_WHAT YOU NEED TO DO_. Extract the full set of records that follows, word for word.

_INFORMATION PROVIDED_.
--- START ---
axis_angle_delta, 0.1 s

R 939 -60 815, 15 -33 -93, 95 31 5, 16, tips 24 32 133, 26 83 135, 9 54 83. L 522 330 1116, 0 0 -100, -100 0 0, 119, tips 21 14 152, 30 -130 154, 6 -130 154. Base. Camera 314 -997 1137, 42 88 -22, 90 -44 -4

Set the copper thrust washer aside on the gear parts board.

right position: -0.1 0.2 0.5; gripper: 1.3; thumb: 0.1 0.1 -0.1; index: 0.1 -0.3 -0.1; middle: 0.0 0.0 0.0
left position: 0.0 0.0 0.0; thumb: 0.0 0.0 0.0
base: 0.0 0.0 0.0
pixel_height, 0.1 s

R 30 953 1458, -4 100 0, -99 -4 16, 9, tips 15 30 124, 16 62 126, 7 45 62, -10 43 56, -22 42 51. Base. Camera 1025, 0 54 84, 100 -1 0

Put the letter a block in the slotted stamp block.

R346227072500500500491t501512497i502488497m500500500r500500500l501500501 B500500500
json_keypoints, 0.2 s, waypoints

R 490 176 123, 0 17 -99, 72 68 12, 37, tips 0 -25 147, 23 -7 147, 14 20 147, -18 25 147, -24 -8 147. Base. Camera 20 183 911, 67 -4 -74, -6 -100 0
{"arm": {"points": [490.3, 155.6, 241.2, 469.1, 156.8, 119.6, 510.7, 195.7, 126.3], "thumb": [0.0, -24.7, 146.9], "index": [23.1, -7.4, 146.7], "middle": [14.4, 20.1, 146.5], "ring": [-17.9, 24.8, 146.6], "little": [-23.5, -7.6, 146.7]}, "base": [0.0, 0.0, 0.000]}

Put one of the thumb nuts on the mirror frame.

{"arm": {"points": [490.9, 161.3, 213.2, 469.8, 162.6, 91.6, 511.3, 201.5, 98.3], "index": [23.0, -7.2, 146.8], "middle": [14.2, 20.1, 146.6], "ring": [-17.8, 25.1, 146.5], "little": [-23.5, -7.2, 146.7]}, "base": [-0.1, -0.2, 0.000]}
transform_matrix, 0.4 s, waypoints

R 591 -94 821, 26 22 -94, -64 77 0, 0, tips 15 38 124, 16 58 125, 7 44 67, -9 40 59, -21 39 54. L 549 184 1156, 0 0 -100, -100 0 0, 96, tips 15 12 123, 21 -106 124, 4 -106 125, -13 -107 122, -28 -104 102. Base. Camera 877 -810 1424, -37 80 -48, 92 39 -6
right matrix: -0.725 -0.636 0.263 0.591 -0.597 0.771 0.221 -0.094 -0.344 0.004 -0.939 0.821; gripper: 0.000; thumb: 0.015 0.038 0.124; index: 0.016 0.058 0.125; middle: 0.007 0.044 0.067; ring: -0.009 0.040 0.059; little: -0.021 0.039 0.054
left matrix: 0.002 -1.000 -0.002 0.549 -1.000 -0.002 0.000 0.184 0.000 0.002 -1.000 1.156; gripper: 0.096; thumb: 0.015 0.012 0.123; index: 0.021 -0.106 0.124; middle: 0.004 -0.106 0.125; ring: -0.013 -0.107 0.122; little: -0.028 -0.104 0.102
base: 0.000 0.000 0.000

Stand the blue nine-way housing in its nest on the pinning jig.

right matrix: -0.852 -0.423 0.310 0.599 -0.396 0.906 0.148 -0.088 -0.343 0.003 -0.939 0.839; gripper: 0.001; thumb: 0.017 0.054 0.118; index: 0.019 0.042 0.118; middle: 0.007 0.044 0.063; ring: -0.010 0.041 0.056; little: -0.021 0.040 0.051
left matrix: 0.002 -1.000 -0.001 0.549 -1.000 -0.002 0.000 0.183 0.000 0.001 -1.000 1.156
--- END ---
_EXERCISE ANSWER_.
axis_angle_delta, 0.1 s

R 939 -60 815, 15 -33 -93, 95 31 5, 16, tips 24 32 133, 26 83 135, 9 54 83. L 522 330 1116, 0 0 -100, -100 0 0, 119, tips 21 14 152, 30 -130 154, 6 -130 154. Base. Camera 314 -997 1137, 42 88 -22, 90 -44 -4

Set the copper thrust washer aside on the gear parts board.

right position: -0.1 0.2 0.5; gripper: 1.3; thumb: 0.1 0.1 -0.1; index: 0.1 -0.3 -0.1; middle: 0.0 0.0 0.0
left position: 0.0 0.0 0.0; thumb: 0.0 0.0 0.0
base: 0.0 0.0 0.0
pixel_height, 0.1 s

R 30 953 1458, -4 100 0, -99 -4 16, 9, tips 15 30 124, 16 62 126, 7 45 62, -10 43 56, -22 42 51. Base. Camera 1025, 0 54 84, 100 -1 0

Put the letter a block in the slotted stamp block.

R346227072500500500491t501512497i502488497m500500500r500500500l501500501 B500500500
json_keypoints, 0.2 s, waypoints

R 490 176 123, 0 17 -99, 72 68 12, 37, tips 0 -25 147, 23 -7 147, 14 20 147, -18 25 147, -24 -8 147. Base. Camera 20 183 911, 67 -4 -74, -6 -100 0
{"arm": {"points": [490.3, 155.6, 241.2, 469.1, 156.8, 119.6, 510.7, 195.7, 126.3], "thumb": [0.0, -24.7, 146.9], "index": [23.1, -7.4, 146.7], "middle": [14.4, 20.1, 146.5], "ring": [-17.9, 24.8, 146.6], "little": [-23.5, -7.6, 146.7]}, "base": [0.0, 0.0, 0.000]}

Put one of the thumb nuts on the mirror frame.

{"arm": {"points": [490.9, 161.3, 213.2, 469.8, 162.6, 91.6, 511.3, 201.5, 98.3], "index": [23.0, -7.2, 146.8], "middle": [14.2, 20.1, 146.6], "ring": [-17.8, 25.1, 146.5], "little": [-23.5, -7.2, 146.7]}, "base": [-0.1, -0.2, 0.000]}
transform_matrix, 0.4 s, waypoints

R 591 -94 821, 26 22 -94, -64 77 0, 0, tips 15 38 124, 16 58 125, 7 44 67, -9 40 59, -21 39 54. L 549 184 1156, 0 0 -100, -100 0 0, 96, tips 15 12 123, 21 -106 124, 4 -106 125, -13 -107 122, -28 -104 102. Base. Camera 877 -810 1424, -37 80 -48, 92 39 -6
right matrix: -0.725 -0.636 0.263 0.591 -0.597 0.771 0.221 -0.094 -0.344 0.004 -0.939 0.821; gripper: 0.000; thumb: 0.015 0.038 0.124; index: 0.016 0.058 0.125; middle: 0.007 0.044 0.067; ring: -0.009 0.040 0.059; little: -0.021 0.039 0.054
left matrix: 0.002 -1.000 -0.002 0.549 -1.000 -0.002 0.000 0.184 0.000 0.002 -1.000 1.156; gripper: 0.096; thumb: 0.015 0.012 0.123; index: 0.021 -0.106 0.124; middle: 0.004 -0.106 0.125; ring: -0.013 -0.107 0.122; little: -0.028 -0.104 0.102
base: 0.000 0.000 0.000

Stand the blue nine-way housing in its nest on the pinning jig.

right matrix: -0.852 -0.423 0.310 0.599 -0.396 0.906 0.148 -0.088 -0.343 0.003 -0.939 0.839; gripper: 0.001; thumb: 0.017 0.054 0.118; index: 0.019 0.042 0.118; middle: 0.007 0.044 0.063; ring: -0.010 0.041 0.056; little: -0.021 0.040 0.051
left matrix: 0.002 -1.000 -0.001 0.549 -1.000 -0.002 0.000 0.183 0.000 0.001 -1.000 1.156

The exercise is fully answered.